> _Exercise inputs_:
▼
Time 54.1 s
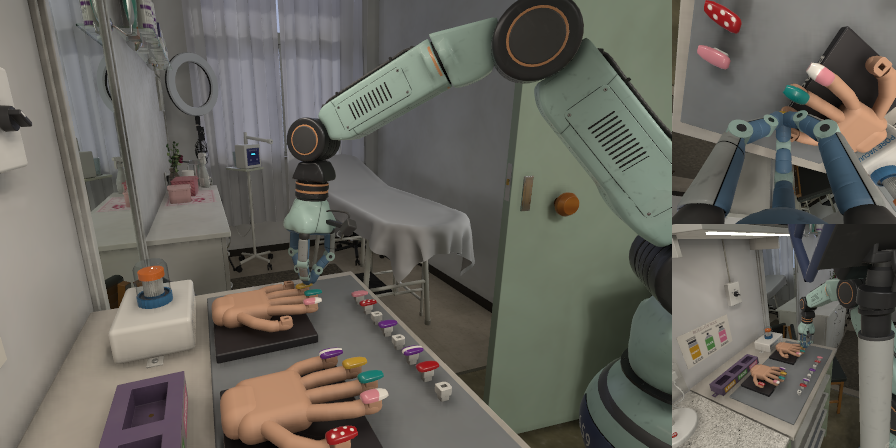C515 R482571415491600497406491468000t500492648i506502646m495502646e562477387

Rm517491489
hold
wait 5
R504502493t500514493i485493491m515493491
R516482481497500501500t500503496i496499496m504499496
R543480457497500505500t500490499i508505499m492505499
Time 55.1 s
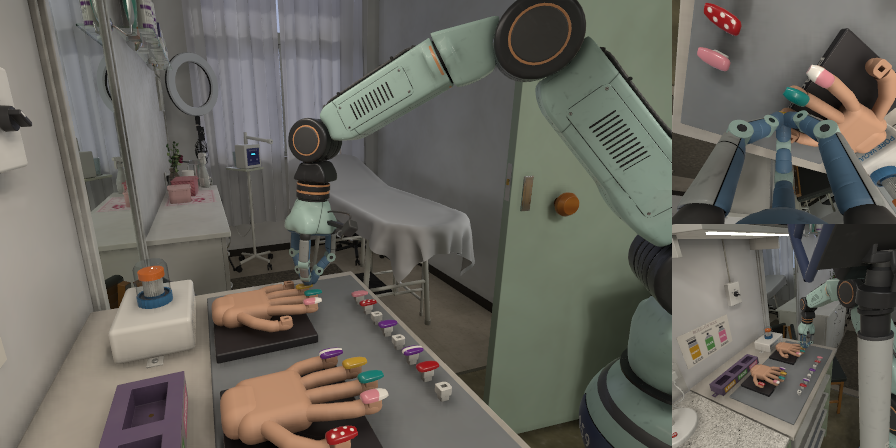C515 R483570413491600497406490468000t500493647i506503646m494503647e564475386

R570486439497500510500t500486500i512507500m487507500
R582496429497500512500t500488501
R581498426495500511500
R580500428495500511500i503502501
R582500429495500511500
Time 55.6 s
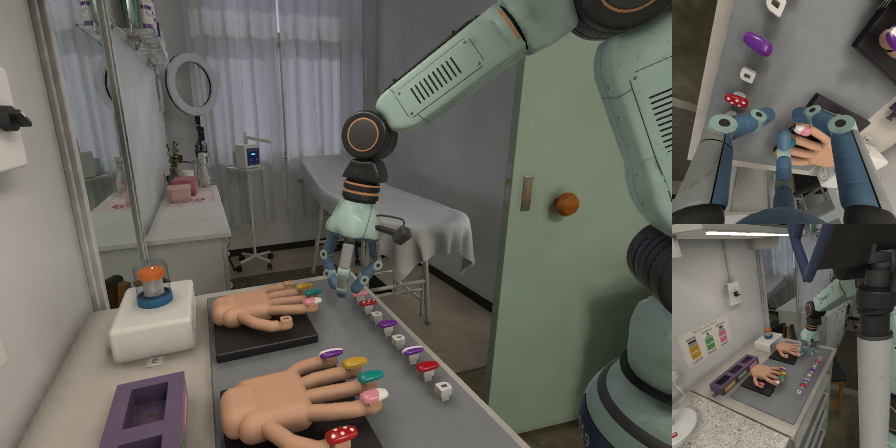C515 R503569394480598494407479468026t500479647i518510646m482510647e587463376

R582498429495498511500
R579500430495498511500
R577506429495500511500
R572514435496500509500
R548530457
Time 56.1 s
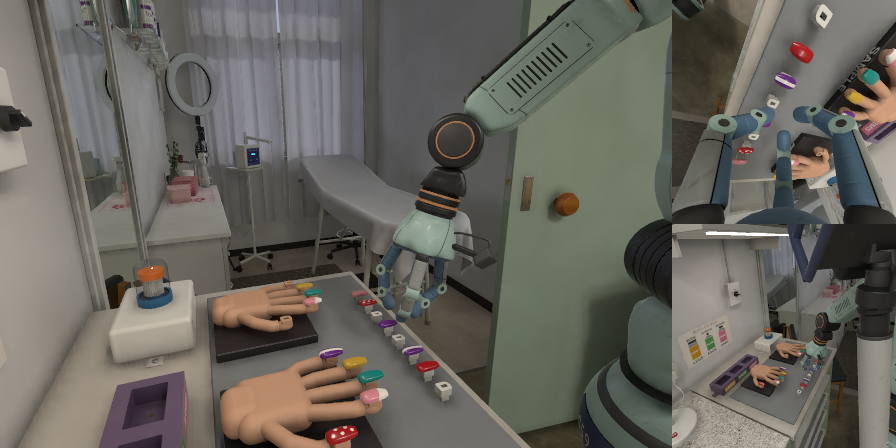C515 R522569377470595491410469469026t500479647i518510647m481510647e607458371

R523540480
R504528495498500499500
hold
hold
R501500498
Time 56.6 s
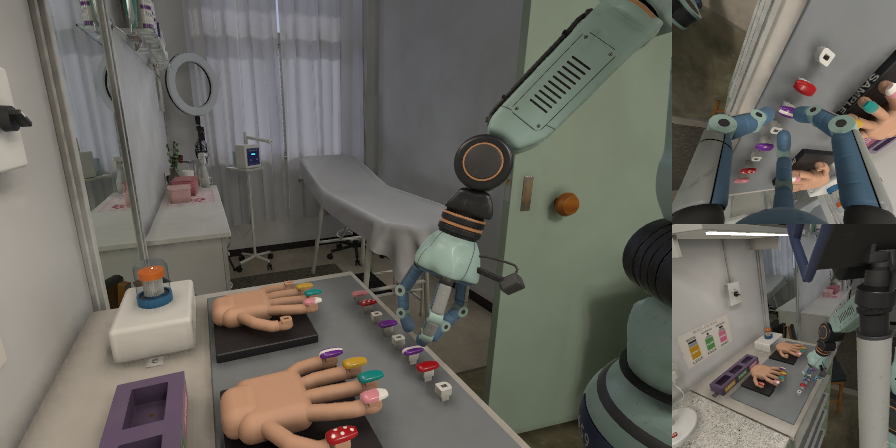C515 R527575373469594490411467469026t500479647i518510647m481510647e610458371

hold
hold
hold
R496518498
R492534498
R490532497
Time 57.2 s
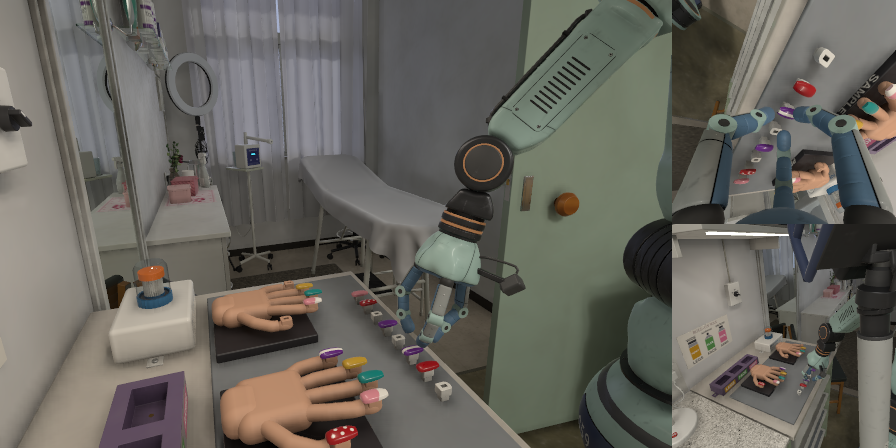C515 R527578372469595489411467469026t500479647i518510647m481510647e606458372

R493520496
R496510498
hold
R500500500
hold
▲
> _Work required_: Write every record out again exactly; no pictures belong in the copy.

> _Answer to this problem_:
Time 54.1 s
C515 R482571415491600497406491468000t500492648i506502646m495502646e562477387

Rm517491489
hold
wait 5
R504502493t500514493i485493491m515493491
R516482481497500501500t500503496i496499496m504499496
R543480457497500505500t500490499i508505499m492505499
Time 55.1 s
C515 R483570413491600497406490468000t500493647i506503646m494503647e564475386

R570486439497500510500t500486500i512507500m487507500
R582496429497500512500t500488501
R581498426495500511500
R580500428495500511500i503502501
R582500429495500511500
Time 55.6 s
C515 R503569394480598494407479468026t500479647i518510646m482510647e587463376

R582498429495498511500
R579500430495498511500
R577506429495500511500
R572514435496500509500
R548530457
Time 56.1 s
C515 R522569377470595491410469469026t500479647i518510647m481510647e607458371

R523540480
R504528495498500499500
hold
hold
R501500498
Time 56.6 s
C515 R527575373469594490411467469026t500479647i518510647m481510647e610458371

hold
hold
hold
R496518498
R492534498
R490532497
Time 57.2 s
C515 R527578372469595489411467469026t500479647i518510647m481510647e606458372

R493520496
R496510498
hold
R500500500
hold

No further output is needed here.